Weitemeyer Marie B, Helvind Neel M, Klausen Siri, Clasen-Linde Erik, Schmidt Grethe, Chakera Annette H, Hölmich Lisbet R
Department of Plastic Surgery, Copenhagen University Hospital - Herlev and Gentofte, Herlev, Denmark.
Department of Pathology, Copenhagen University Hospital - Herlev and Gentofte, Herlev, Denmark.
J Surg Oncol. 2025 Sep;132(3):447-455. doi: 10.1002/jso.70035. Epub 2025 Jul 7.
Sentinel lymph node biopsy (SLNB) is crucial for staging and managing melanoma, but selecting patients for SLNB is challenging, with around 80% of procedures yielding negative results. The clinicopathological and gene expression profile model (CP-GEP) was developed to identify low-risk melanoma patients who may forgo SLNB. CP-GEP combines Breslow thickness, patient age, and a gene expression analysis to classify patients as high- or low-risk for nodal metastasis.
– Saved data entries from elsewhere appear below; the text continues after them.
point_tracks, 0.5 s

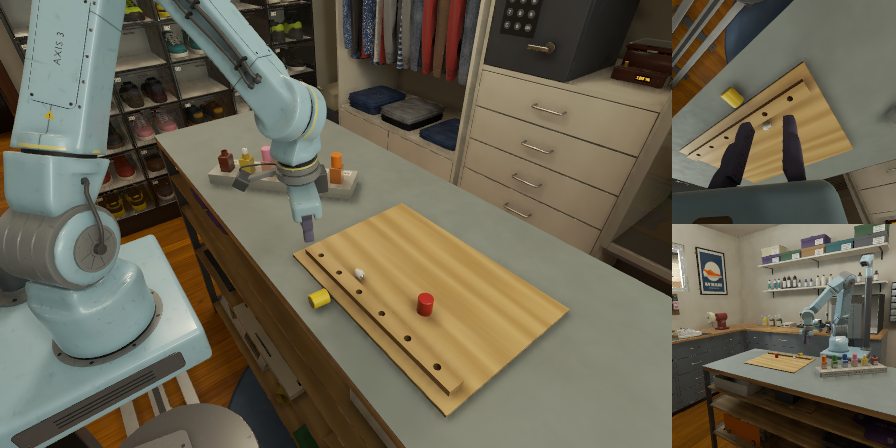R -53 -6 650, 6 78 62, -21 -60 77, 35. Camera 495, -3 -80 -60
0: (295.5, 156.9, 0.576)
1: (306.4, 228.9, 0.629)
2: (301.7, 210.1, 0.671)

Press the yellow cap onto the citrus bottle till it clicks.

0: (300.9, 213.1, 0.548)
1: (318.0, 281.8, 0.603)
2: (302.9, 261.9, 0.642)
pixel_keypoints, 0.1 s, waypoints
This study aimed to validate the performance of CP-GEP in a multicenter Danish cohort.
Primary melanoma tissue from 536 T1-T3 patients who had undergone SLNB was retrospectively analyzed using CP-GEP. Results were compared with SLNB status and the Melanoma Institute Australia nomogram (MIA).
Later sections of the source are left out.